Fiber optics, styrofoam, kernels of rice, and asphalt. These are just some of the inventive materials that make up the student art work on view now in the Walsh Art Gallery in the show “Sensibilities.”

The exhibit is a pleasant surprise due to both its originality and overwhelming young talent. The works cover a wide range of materials and mediums and leave the viewer marveling at the fact that all of these artists are still students, many of whom are either studio art majors or minors.

One stand out piece that greets the viewer right away is Jocelyn Battista and Jennifer Pasciucco’s “Art Car.” From a few steps back this piece looks so credible that one wonders how on earth they got a real car into the Walsh Gallery.

However like all good art, all is not exactly as it seems and what looked like metal is really cardboard. The “Car” is expertly painted and assembled and its integrity comes from the use of “the hatch, lights, and tire of a Volkswagen Rabbit,” Battista said. After their hack sawing was complete and the initial frame constructed the two artists “installed Christmas lights to create the illusion of brakes and blinkers.”

The finishing touches of bumper stickers and an art filled windshield result in a piece that is both real yet fantastical, and ultimately forces the viewer to contemplate the ordinary in a new way.

Another construction heavy piece that was also constructed by Battista and her partners Elizabeth Cooper and Caitlin Curran was “Art Box.” This piece had a Jackson Pollack like feel and was created by water balloons with different colored paint being dropped onto a nail covered piece of wood and then exploding. Battista said that “the weight from the paint and the fall created enough force for the balloons to pop on the nails making the paint splatter.”

After the paint dried the artists then reconstructed the box inside out to reveal the paint splattered inside, the result is a piece that is both highly original and one that forces the viewer to think about the process of the art as well as the art itself.

Construction seemed to be the process on many of the student artist minds as is further evidenced by Tony DelMonico’s large plaster sculpture that reinterprets Michelangelo’s “David.” The classic masterpiece received many alterations within Tony’s reworking with its exploded head being the most notable.
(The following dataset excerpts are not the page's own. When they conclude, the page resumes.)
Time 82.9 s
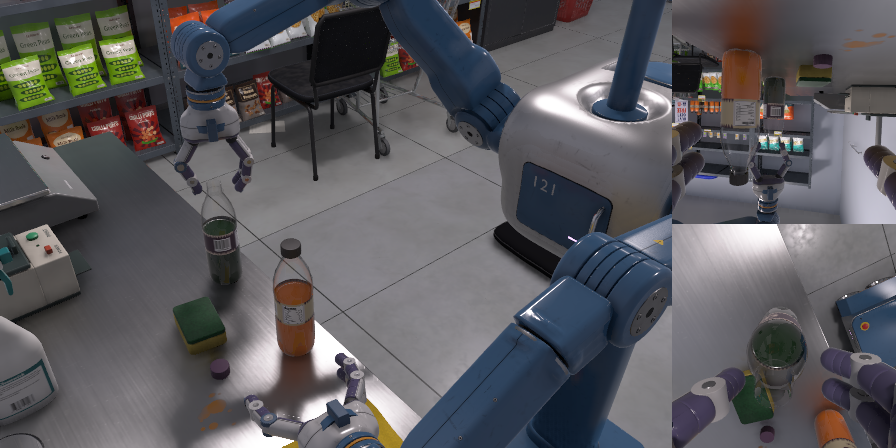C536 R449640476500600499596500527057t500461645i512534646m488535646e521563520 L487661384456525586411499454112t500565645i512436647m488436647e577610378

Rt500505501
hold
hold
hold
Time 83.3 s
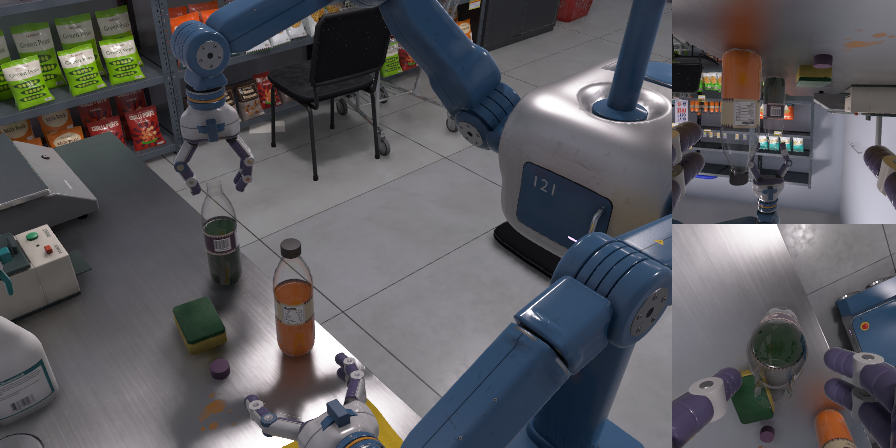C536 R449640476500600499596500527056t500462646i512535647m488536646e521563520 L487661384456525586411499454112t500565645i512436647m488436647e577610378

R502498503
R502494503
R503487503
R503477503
He also added computer parts which “serve as a metaphor for modernity and in particular our increasing dependence on technology in society.”

DelMonico views his new “David” as “a witness from a world that has long departed” and as one step in his struggle “to define myself in a modern artistic sense while also improving my understanding of materials.”

One piece that was self constructed- literally- was the performance piece by John Evans that featured him sitting in the gallery typing while surrounded by paint splattered papers and keyboard. Of his installation Evans said “the art is me making other art- my writing- the art will grow as I sit here and therefore the piece will grow.” Evans self created environment wonderfully captures that harried feeling one has when they are still frantically typing that ten page paper at two am while guzzling coffee and dreaming up excuses for their professor.

One piece that delves into abstraction even further than Pasciucco’s Chinese food container is Alisha Mai’s work entitled “Returning to a New Dimension made up of Lines, Repetition, Color and Exploration.” The work is a compilation of 122 four by six inch panels which are displayed in a grid pattern.

Mai says that her work “plays with the viewers sense of perception, and asks is what they really see there?” Mai arranged the grid so that “when the viewer distances themselves far enough a small dark dot will appear on the wall between every fourth panel.” Although line and color are the dominate forces within this work, the intensive time and energy that this piece must have taken are also evident.

One artwork that was certainly directly related to Fairfield University was Katherine Quell and Kristen Blicharz’s site-specific piece called “Parking Space.” Quell said that the piece was intended to be “a political statement to draw attention to the growing parking problem on campus. The number of students on campus continually grows, yet the number of parking spaces diminishes.”

The work is actually a photo of a construction done earlier. The “parking space” is located outside the loading dock of Loyola Hall and much like the “Art Car” plays with what is real and what is the artist’s construction. They went as far as using a blue faculty parking sign to give validity to their project yet “it is located in an obscure area where no one can drive on to it.” Thus this installation creates a spot that is ultimately useless, much like the promises of the administration to fix the consistent parking problem.

Illusion verses reality was a theme present not only within this artwork, but throughout the entire exhibit. Further, the sheer amount of ingenuity, talent, and creativity that is currently on display at the Walsh Art Gallery is amazing and an event not to be missed by any student on this campus. Art draws communities together and the beautiful and thought provoking objects our peers have created are more than deserving of our attention and our admiration.